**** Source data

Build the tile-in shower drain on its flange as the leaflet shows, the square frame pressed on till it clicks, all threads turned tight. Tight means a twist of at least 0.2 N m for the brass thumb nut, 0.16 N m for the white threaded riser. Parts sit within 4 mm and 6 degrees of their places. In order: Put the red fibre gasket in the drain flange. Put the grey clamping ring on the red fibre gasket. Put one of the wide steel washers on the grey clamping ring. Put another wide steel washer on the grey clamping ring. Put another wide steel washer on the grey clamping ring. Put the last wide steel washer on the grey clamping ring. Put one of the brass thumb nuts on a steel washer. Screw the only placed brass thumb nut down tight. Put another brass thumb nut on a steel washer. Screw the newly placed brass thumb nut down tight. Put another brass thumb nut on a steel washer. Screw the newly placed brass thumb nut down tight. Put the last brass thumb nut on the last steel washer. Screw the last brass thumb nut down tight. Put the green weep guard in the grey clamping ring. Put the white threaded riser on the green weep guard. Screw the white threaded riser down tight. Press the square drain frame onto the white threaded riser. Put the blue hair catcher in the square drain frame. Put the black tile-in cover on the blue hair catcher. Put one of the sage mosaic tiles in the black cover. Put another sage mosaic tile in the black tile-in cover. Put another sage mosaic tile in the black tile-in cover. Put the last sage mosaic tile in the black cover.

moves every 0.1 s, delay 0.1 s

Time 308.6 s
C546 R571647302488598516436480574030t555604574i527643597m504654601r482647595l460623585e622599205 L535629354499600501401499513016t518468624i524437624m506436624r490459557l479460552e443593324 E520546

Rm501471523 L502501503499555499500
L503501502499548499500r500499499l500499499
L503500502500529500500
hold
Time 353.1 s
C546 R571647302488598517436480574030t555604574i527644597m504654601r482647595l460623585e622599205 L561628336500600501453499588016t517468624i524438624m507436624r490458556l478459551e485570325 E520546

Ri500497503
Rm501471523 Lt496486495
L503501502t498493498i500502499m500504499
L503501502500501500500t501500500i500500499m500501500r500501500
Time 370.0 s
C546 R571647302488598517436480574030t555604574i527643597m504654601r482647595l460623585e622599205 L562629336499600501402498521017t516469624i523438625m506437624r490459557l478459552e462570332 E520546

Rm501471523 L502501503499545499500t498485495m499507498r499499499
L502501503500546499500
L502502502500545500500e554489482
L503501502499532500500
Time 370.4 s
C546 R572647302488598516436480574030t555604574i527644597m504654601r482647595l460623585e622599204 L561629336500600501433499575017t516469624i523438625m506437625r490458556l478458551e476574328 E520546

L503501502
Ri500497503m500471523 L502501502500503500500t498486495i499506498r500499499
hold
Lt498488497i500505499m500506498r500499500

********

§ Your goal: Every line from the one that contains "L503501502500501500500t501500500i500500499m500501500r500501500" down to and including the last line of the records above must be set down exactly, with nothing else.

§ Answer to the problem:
L503501502500501500500t501500500i500500499m500501500r500501500
Time 370.0 s
C546 R571647302488598517436480574030t555604574i527643597m504654601r482647595l460623585e622599205 L562629336499600501402498521017t516469624i523438625m506437624r490459557l478459552e462570332 E520546

Rm501471523 L502501503499545499500t498485495m499507498r499499499
L502501503500546499500
L502502502500545500500e554489482
L503501502499532500500
Time 370.4 s
C546 R572647302488598516436480574030t555604574i527644597m504654601r482647595l460623585e622599204 L561629336500600501433499575017t516469624i523438625m506437625r490458556l478458551e476574328 E520546

L503501502
Ri500497503m500471523 L502501502500503500500t498486495i499506498r500499499
hold
Lt498488497i500505499m500506498r500499500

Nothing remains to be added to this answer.